Set expectations for a successful a security career

Are you reacting to incidents in your security career? Or are you responding? And what is the difference? Michael Santarcangelo explains why security professionals need to understand the distinction

By Michael Santarcangelo

April 11, 2011CSO

Michael Santarcagelo, security career catalyst

Being in control of your life and having realistic expectations about your day-to-day challenges are the keys to stress management, which is perhaps the most important ingredient to living a happy, healthy and rewarding life. — Marilu Henner

For most security professionals — especially those in more technical and operational roles — the daily grind is a series of interruptions punctuated with the occasional crisis (or appearance of a crisis).

The result is a state of constant reaction.

Many wear this as a badge of courage — a demonstration of importance and the ability to operate in a "harsh, demanding" environment.

Also see: Are you dressing the part for your security career?

The reality is that operating in a constant state of reaction is a failure to manage expectations— not just for others, but also on us. It leads to frustration for everyone involved and often results in derailed or failed efforts.

There is a distinction between reacting and responding.

Reactions ruin careers

Always reacting leads to fatigue, frustration and burn out. Worse, it complicates the ability to manage risk more effectively, hampers the ability to build a robust security program and hurts the opportunity to grow a strong and successful security career.
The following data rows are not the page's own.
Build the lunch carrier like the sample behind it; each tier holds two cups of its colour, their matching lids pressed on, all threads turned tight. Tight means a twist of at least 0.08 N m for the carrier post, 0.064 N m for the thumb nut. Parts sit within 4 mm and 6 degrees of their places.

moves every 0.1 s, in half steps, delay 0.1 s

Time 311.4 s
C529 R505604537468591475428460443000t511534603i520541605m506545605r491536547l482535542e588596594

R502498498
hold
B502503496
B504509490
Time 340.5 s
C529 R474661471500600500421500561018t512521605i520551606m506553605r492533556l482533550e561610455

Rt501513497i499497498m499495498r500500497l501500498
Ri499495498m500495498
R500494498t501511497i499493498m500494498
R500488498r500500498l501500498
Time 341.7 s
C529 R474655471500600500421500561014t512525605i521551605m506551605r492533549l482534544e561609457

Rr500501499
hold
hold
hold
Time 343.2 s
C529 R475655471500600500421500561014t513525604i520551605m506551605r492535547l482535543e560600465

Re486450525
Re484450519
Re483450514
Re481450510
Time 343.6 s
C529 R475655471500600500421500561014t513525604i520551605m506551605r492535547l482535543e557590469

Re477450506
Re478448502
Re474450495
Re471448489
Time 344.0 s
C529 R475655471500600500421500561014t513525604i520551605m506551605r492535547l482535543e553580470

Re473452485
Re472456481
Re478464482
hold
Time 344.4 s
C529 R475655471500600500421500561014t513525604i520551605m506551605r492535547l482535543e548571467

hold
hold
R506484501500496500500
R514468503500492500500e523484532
Consider the role expectations play in performance and satisfaction — ours as well as others. If we are not realistic on our expectations for ourselves, we are less likely to be successful with others.

Stop reacting. Start setting expectations.

Successful security professionals need the ability to skillfully respond to events — expected and unexpected. Our ability to set, manage and communicate expectations about our performance and what is needed of others is paramount to our success.

The challenge is that expectations are complicated.

A belief of what will happen, based on experience, feelings and a variety of other inputs, expectations are a form of anticipation. They are attitudes.

While not always accurate or free from bias, expectations are vital in measurement (how we measure ourselves, others and the tasks we take on).

Expectations are nuanced: how we establish and communicate expectations with others is often dependent on context.

  • Set expectations too high, and wind up "over promising and under-delivering." Over time, this stalls careers due to a perception of inability to get the job done.
  • Set expectations too low, and get branded as someone who doesn't understand the task or worse, as someone without ambition.

Here are three ways to set realistic expectations for yourself, and therefore for others:

1. Press pause: Break the cycle of immediate reaction, step back, take a deep breath and consider the event. What expectations are already set, and what is realistic for the situation? Taking a moment to collect thoughts, ideas and reflect on experience is a strong first step in setting, communicating and managing expectations more effectively.
2. Refine outcomes: Be clear with yourself and those around you. What is the ideal outcome everyone involved would like? Is it understood and agreed upon by everyone?
3. Consider history: Expectations are the anticipated outcome of actions, decisions and the factors that influence them all. If expectations are defined before acting, then the results inform how accurate the expectations were. Over time, this leads to a keener ability to accurately judge effort and set more reasonable expectations.